I was checking LSP and seems to be a really power full tool. But it does a lot more of what I really need in this stage, because we are focused in give LLM a tool to navigate and understand code base repositories in a easy way. For that I think the best is to implement 'tree-sitter-graph' and later see in what could help LSP.

0xdevalias commented 3 months ago

We are definitely looking into the option of using tree-sitter-graphs

I think I'm going to explore the integration option, try to make it run, and if it's not too difficult, that's the route I'll go.

@berrazuriz1 I would make sure to look at both tree-sitter-graph (a more generic underlying lib), but also the more specific stack-graphs project (which is built on top of tree-sitter-graph):

eg.


The problem is that I'm not sure about the complexity it will introduce to the code, especially handling a CLI integration with the tool.
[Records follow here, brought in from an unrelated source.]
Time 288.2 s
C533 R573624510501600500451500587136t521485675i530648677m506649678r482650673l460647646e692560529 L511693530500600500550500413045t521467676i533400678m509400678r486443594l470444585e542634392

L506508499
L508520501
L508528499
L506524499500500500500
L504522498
@berrazuriz1 Yeah, that's fair enough. There are theoretically ways to call/embed rust within python as well I believe, but that may end up being even more complex than shelling out to the CLI

e.g. Some random related links:


I was checking LSP and seems to be a really power full tool. But it does a lot more of what I really need in this stage

@berrazuriz1 Yeah, I think LSP is likely not relevant at this stage. I really only included the links there as part of the "why we aren't using" context.

berrazuriz1 commented 3 months ago

I think running Rust on Python is a good solution. I'm going to give it a try.